There's been a lot of fretting recently—some of it from me—about there being Too Much Politics On Here, encouraging people to (A) stop posting so much about it and (B) post about other things. This is a valid concern but I want to take a moment to put a structural lens on this problem.
We don't have an (sigh) "algorithm" here, so we think of ourselves as liberated from the corrosive engagement-maximizing forces of social media. There is *some* truth to that, but in typical "humanity was the real monster all along" fashion, it undersells what these ML models are actually *doing*.
Twitter, Instagram, et. al. are maximizing engagement by showing you *more* of the kind of posts that'll keep you on the site longer. The kind of posts that distract people, deactivate our collective prefrontal cortex, make us anxious, and generally want to push the lever to get another pellet.
Opting out of the turbo-charging aspect where reactions beget more reactions does *not* opt us out of the fundamental truth that the anxiety-inducing, identity-affirming, mass-audience posts are just going to draw more attention and more approval. We want approval. This is human nature.
Case in point: if I write a long-form blog post that takes me 8 hours to write, that reflects my core competency (Python programming) I will usually get 100 or so 'favs' on it. An anxious (but pithy) post about a recent political development that I am peripherally aware of might do 10x better.
It takes me less time to write, it takes you less time to process, more of you will find it relevant, the whole reward system optimizes for this result. And, even here, there are structural things that reward this as well, although they apply in different degrees to different people.
If I want to take some pictures and post about finding joy in natural beauty, I'm going to get yelled at failing to put in alt text. The website will even yell at me automatically now, to prevent me from posting in the first place. Guess I'll just vent about anxiety instead.
@glyph Damn, I guess I, and maybe others as well, do need to lighten up about that. Not all media is for everyone; I get that.
@matt FWIW when I see actually visually-impaired people, yourself included, asking for alt text that you're immediately going to _use_, it hardly bothers me at all. And I've extremely rarely felt particularly "yelled at" by you or by any of my other blind followers.

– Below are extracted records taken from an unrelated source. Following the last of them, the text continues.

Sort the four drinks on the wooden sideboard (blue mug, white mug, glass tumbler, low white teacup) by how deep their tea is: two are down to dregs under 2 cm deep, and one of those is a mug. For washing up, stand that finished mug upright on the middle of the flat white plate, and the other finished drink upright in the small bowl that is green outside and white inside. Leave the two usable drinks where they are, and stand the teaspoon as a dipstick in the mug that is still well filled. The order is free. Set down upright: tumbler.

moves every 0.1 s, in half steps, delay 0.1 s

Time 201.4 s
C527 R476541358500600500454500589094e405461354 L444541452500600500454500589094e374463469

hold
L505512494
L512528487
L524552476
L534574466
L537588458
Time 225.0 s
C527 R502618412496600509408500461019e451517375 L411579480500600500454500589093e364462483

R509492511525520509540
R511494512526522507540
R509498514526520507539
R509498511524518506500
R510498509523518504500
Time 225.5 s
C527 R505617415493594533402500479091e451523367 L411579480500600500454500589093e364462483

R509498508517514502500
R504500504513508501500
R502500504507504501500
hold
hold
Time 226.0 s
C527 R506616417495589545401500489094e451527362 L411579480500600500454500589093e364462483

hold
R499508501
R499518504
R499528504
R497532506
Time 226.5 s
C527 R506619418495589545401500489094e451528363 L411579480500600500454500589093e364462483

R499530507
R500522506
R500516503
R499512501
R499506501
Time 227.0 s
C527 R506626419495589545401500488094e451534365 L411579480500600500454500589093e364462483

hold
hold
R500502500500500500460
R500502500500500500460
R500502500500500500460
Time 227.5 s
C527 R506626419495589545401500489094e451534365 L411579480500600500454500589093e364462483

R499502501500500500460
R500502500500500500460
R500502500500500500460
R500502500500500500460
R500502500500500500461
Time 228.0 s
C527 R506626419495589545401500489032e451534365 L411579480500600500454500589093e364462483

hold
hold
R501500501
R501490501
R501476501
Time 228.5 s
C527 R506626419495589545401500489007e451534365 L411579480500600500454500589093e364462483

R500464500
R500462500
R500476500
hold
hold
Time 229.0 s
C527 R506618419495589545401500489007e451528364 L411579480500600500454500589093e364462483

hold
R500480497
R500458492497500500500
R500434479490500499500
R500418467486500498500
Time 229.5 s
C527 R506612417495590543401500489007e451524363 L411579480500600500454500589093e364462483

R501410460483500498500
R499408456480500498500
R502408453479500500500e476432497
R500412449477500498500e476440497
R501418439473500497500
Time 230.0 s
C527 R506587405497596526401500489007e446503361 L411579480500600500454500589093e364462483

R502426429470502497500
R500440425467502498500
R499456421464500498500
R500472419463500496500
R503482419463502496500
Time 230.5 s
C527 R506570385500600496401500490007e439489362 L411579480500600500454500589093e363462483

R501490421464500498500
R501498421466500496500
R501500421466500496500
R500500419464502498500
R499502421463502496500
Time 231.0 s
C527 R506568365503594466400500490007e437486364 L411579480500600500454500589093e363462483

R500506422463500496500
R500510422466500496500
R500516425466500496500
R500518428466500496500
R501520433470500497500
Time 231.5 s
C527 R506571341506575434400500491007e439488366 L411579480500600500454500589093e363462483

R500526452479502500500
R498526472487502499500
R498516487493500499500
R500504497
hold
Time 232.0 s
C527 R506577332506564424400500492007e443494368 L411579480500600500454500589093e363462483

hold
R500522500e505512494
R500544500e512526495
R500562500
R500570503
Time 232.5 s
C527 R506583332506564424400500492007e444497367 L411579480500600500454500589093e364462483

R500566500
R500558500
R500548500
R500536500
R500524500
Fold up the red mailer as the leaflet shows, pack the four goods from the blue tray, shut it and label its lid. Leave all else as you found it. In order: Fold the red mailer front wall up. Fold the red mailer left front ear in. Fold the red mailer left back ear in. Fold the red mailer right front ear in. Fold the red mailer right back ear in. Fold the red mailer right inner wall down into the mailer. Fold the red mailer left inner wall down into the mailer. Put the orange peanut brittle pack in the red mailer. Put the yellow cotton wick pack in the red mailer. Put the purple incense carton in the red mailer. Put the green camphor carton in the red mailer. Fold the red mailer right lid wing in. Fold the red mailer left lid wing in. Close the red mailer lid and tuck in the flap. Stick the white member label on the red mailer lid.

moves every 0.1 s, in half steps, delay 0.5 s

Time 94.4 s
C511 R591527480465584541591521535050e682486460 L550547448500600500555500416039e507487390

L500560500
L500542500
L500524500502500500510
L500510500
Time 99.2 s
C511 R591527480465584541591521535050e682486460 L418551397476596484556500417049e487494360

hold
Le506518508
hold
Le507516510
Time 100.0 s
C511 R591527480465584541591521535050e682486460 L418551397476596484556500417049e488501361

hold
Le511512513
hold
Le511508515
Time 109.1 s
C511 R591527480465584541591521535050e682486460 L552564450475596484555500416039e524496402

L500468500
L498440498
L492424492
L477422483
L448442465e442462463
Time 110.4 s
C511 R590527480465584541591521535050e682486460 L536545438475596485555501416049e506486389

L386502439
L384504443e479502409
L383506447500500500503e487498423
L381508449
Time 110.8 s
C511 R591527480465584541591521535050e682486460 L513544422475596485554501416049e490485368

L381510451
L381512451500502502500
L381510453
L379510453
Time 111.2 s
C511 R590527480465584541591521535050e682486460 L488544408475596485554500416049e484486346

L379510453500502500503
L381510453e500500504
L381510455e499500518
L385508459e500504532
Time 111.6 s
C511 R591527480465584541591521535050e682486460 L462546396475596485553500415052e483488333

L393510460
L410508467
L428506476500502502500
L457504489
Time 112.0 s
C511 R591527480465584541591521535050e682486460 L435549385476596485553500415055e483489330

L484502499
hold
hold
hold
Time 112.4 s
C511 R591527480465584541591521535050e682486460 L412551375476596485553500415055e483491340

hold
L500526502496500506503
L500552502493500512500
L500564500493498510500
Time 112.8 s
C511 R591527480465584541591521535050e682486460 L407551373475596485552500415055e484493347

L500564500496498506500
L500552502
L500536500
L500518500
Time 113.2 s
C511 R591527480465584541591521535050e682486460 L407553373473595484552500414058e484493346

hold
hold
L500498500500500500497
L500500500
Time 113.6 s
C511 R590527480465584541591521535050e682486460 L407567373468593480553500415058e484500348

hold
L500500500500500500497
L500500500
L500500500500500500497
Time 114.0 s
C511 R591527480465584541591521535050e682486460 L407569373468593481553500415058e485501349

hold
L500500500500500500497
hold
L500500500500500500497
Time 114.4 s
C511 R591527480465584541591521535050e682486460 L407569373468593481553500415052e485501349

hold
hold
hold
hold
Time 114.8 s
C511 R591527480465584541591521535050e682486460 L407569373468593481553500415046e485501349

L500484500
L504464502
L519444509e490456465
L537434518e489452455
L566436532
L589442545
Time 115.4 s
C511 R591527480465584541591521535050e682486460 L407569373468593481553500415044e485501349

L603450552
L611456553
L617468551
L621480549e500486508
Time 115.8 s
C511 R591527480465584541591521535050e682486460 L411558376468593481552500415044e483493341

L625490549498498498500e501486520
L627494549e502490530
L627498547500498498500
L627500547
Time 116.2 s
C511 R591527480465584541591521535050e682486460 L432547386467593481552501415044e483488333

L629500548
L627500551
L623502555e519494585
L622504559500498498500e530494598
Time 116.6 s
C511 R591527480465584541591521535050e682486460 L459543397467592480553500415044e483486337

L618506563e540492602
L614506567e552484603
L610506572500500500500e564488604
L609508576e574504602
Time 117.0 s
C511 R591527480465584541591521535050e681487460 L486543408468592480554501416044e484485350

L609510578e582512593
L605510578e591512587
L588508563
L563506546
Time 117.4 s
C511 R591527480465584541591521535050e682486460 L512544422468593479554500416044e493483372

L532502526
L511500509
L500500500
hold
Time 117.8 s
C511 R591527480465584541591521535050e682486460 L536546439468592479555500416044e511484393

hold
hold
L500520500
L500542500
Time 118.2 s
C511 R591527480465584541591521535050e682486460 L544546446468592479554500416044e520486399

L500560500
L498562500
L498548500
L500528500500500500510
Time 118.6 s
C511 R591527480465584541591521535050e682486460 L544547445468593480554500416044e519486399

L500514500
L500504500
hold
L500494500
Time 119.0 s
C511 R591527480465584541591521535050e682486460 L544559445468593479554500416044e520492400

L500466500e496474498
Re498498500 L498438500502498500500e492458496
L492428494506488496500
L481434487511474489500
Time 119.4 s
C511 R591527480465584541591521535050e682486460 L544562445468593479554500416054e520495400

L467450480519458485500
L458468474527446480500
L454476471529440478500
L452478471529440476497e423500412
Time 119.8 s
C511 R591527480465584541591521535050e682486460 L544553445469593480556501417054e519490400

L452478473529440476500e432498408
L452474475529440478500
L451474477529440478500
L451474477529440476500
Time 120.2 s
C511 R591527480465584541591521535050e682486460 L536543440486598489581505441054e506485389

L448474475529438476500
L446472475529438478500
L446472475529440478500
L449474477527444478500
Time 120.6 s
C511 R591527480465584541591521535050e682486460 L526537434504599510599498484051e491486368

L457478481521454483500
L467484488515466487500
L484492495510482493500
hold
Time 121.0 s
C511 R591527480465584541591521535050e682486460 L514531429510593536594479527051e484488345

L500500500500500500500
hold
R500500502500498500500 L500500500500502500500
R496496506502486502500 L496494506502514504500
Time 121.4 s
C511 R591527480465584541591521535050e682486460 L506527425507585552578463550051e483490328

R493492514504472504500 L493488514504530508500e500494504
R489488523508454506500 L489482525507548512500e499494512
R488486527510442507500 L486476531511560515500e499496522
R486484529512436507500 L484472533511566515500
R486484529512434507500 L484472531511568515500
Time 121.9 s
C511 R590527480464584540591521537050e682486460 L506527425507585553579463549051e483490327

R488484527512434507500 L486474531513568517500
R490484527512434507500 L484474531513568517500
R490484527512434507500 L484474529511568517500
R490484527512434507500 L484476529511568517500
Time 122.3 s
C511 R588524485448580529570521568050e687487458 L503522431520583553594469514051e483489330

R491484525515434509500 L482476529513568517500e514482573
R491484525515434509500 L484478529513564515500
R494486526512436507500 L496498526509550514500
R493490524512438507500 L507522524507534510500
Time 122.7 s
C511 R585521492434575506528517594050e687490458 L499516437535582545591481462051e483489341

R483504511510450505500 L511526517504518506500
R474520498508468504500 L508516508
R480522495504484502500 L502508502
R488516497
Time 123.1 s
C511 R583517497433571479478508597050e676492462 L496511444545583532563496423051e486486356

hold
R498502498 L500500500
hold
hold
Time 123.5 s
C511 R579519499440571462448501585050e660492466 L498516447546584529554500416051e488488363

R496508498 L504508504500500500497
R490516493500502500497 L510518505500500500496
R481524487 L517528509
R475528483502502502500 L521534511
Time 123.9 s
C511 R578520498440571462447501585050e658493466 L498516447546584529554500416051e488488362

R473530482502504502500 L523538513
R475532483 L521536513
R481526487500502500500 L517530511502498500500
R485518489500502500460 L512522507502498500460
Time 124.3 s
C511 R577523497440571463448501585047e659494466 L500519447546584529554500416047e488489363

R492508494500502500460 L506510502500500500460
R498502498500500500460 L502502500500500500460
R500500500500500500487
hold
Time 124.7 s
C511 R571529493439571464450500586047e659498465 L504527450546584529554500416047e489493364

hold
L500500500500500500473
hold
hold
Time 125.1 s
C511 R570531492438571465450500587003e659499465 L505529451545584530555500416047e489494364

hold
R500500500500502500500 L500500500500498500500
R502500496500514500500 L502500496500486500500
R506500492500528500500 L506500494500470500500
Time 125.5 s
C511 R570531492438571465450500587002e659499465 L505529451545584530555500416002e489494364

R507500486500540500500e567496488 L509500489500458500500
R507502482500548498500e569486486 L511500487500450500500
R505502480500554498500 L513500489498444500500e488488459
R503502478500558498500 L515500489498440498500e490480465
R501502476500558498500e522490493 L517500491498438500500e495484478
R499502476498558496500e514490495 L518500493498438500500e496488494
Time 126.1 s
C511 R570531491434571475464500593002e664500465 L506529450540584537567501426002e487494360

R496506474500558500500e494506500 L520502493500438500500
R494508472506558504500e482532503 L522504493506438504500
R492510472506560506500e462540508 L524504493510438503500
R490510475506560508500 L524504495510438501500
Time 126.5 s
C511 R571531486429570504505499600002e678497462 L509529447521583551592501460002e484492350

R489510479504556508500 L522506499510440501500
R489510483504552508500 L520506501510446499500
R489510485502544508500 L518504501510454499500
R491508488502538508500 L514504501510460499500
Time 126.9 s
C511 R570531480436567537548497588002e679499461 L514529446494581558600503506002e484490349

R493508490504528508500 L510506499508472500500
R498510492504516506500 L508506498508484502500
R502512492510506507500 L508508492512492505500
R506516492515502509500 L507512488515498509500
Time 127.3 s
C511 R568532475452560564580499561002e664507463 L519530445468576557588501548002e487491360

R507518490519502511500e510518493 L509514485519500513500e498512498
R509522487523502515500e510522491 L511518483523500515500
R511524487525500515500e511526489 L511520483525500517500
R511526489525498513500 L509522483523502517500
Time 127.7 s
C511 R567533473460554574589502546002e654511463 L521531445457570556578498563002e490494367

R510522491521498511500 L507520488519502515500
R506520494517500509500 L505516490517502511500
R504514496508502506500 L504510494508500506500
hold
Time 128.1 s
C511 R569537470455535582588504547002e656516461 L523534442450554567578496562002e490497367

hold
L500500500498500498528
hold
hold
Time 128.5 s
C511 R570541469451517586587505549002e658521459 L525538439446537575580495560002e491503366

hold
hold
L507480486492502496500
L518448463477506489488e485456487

@glyph So, this subthread reminded me of your old personal website, 20+ years ago, where the alt text for the Glyph symbol was something like, "sorry if you're blind, but this is hard to describe, and if you're not, then just use a graphical browser." And that reminded me of the 2015 post where you finally broke down the symbol and what it means: https://blog.glyph.im/2015/01/the-glyph.html

My intent isn't to shame you for that alt text; that was clearly a difficult image to describe well.

The Glyph

What does it mean?

@matt this is really the only thing I am looking for from the accessibility community more broadly: accessibility has big costs! It also has big benefits but we are so used to criticizing billion-dollar corporations who are saving like 0.01% on their gross margins by being shit at accessibility that we use the same language to confront people whose entire budget (in time, money, or both) would be immediately destroyed by even a cursory accessibility effort
@glyph Yes, when it comes to visual media in particular, I'm aware that, for example, when I watch a movie that has an audio description track, the only reason we're able to enjoy that is because the likes of Disney can easily afford that extra work. The same goes for accessibility in video games; the big studios can afford to put extra work into accessibility, but indie developers often can't, depending on the kind of game.